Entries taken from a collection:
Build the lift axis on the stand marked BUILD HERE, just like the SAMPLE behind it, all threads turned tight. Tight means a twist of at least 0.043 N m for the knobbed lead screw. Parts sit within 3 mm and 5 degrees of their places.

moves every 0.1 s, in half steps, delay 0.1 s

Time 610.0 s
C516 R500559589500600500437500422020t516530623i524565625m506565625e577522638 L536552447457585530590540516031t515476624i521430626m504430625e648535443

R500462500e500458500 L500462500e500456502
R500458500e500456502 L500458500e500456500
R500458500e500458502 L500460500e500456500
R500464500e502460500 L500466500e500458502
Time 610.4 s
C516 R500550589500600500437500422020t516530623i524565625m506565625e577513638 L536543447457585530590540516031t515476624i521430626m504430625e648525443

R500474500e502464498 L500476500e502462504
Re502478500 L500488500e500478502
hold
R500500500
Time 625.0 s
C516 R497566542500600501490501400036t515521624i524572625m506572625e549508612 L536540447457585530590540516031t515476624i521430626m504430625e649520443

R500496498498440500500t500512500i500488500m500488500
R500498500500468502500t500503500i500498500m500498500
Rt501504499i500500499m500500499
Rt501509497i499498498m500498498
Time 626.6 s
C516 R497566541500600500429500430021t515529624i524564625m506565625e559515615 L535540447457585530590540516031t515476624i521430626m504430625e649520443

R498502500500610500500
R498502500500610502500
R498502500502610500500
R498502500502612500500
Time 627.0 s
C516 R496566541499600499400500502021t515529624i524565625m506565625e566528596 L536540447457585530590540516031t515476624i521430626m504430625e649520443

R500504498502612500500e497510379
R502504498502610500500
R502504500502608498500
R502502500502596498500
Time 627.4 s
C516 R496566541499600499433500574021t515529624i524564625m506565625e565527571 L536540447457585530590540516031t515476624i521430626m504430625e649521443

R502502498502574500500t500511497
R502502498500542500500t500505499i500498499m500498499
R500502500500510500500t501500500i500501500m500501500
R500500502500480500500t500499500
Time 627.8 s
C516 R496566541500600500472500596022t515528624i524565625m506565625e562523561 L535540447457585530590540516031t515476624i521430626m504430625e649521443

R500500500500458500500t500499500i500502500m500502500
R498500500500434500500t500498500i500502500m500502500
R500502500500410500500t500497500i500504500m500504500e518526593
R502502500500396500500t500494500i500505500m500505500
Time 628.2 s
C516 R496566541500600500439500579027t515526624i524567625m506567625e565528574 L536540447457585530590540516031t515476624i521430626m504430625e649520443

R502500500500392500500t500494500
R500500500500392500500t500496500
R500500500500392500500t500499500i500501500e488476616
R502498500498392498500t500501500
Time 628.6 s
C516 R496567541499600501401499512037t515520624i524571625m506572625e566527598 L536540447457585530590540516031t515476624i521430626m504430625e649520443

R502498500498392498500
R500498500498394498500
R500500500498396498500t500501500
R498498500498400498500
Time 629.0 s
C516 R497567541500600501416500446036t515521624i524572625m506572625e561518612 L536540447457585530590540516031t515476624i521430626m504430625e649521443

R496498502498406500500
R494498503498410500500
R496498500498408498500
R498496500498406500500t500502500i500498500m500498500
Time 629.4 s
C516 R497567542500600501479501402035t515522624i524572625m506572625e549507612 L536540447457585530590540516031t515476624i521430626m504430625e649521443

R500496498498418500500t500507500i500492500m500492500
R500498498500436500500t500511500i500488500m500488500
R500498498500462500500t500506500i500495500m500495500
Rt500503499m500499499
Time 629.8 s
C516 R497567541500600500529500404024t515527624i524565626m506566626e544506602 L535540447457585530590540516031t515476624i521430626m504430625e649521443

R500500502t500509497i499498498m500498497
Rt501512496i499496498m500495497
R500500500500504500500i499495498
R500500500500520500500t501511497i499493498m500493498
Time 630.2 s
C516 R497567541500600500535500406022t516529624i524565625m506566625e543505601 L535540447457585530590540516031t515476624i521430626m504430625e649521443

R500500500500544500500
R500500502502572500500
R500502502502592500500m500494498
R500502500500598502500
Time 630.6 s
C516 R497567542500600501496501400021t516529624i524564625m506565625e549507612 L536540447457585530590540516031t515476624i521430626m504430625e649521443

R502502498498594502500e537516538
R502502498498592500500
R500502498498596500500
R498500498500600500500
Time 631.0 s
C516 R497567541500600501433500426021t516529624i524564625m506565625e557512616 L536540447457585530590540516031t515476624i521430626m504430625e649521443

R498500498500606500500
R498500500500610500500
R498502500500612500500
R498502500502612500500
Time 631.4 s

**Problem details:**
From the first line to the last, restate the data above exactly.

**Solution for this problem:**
Build the lift axis on the stand marked BUILD HERE, just like the SAMPLE behind it, all threads turned tight. Tight means a twist of at least 0.043 N m for the knobbed lead screw. Parts sit within 3 mm and 5 degrees of their places.

moves every 0.1 s, in half steps, delay 0.1 s

Time 610.0 s
C516 R500559589500600500437500422020t516530623i524565625m506565625e577522638 L536552447457585530590540516031t515476624i521430626m504430625e648535443

R500462500e500458500 L500462500e500456502
R500458500e500456502 L500458500e500456500
R500458500e500458502 L500460500e500456500
R500464500e502460500 L500466500e500458502
Time 610.4 s
C516 R500550589500600500437500422020t516530623i524565625m506565625e577513638 L536543447457585530590540516031t515476624i521430626m504430625e648525443

R500474500e502464498 L500476500e502462504
Re502478500 L500488500e500478502
hold
R500500500
Time 625.0 s
C516 R497566542500600501490501400036t515521624i524572625m506572625e549508612 L536540447457585530590540516031t515476624i521430626m504430625e649520443

R500496498498440500500t500512500i500488500m500488500
R500498500500468502500t500503500i500498500m500498500
Rt501504499i500500499m500500499
Rt501509497i499498498m500498498
Time 626.6 s
C516 R497566541500600500429500430021t515529624i524564625m506565625e559515615 L535540447457585530590540516031t515476624i521430626m504430625e649520443

R498502500500610500500
R498502500500610502500
R498502500502610500500
R498502500502612500500
Time 627.0 s
C516 R496566541499600499400500502021t515529624i524565625m506565625e566528596 L536540447457585530590540516031t515476624i521430626m504430625e649520443

R500504498502612500500e497510379
R502504498502610500500
R502504500502608498500
R502502500502596498500
Time 627.4 s
C516 R496566541499600499433500574021t515529624i524564625m506565625e565527571 L536540447457585530590540516031t515476624i521430626m504430625e649521443

R502502498502574500500t500511497
R502502498500542500500t500505499i500498499m500498499
R500502500500510500500t501500500i500501500m500501500
R500500502500480500500t500499500
Time 627.8 s
C516 R496566541500600500472500596022t515528624i524565625m506565625e562523561 L535540447457585530590540516031t515476624i521430626m504430625e649521443

R500500500500458500500t500499500i500502500m500502500
R498500500500434500500t500498500i500502500m500502500
R500502500500410500500t500497500i500504500m500504500e518526593
R502502500500396500500t500494500i500505500m500505500
Time 628.2 s
C516 R496566541500600500439500579027t515526624i524567625m506567625e565528574 L536540447457585530590540516031t515476624i521430626m504430625e649520443

R502500500500392500500t500494500
R500500500500392500500t500496500
R500500500500392500500t500499500i500501500e488476616
R502498500498392498500t500501500
Time 628.6 s
C516 R496567541499600501401499512037t515520624i524571625m506572625e566527598 L536540447457585530590540516031t515476624i521430626m504430625e649520443

R502498500498392498500
R500498500498394498500
R500500500498396498500t500501500
R498498500498400498500
Time 629.0 s
C516 R497567541500600501416500446036t515521624i524572625m506572625e561518612 L536540447457585530590540516031t515476624i521430626m504430625e649521443

R496498502498406500500
R494498503498410500500
R496498500498408498500
R498496500498406500500t500502500i500498500m500498500
Time 629.4 s
C516 R497567542500600501479501402035t515522624i524572625m506572625e549507612 L536540447457585530590540516031t515476624i521430626m504430625e649521443

R500496498498418500500t500507500i500492500m500492500
R500498498500436500500t500511500i500488500m500488500
R500498498500462500500t500506500i500495500m500495500
Rt500503499m500499499
Time 629.8 s
C516 R497567541500600500529500404024t515527624i524565626m506566626e544506602 L535540447457585530590540516031t515476624i521430626m504430625e649521443

R500500502t500509497i499498498m500498497
Rt501512496i499496498m500495497
R500500500500504500500i499495498
R500500500500520500500t501511497i499493498m500493498
Time 630.2 s
C516 R497567541500600500535500406022t516529624i524565625m506566625e543505601 L535540447457585530590540516031t515476624i521430626m504430625e649521443

R500500500500544500500
R500500502502572500500
R500502502502592500500m500494498
R500502500500598502500
Time 630.6 s
C516 R497567542500600501496501400021t516529624i524564625m506565625e549507612 L536540447457585530590540516031t515476624i521430626m504430625e649521443

R502502498498594502500e537516538
R502502498498592500500
R500502498498596500500
R498500498500600500500
Time 631.0 s
C516 R497567541500600501433500426021t516529624i524564625m506565625e557512616 L536540447457585530590540516031t515476624i521430626m504430625e649521443

R498500498500606500500
R498500500500610500500
R498502500500612500500
R498502500502612500500
Time 631.4 s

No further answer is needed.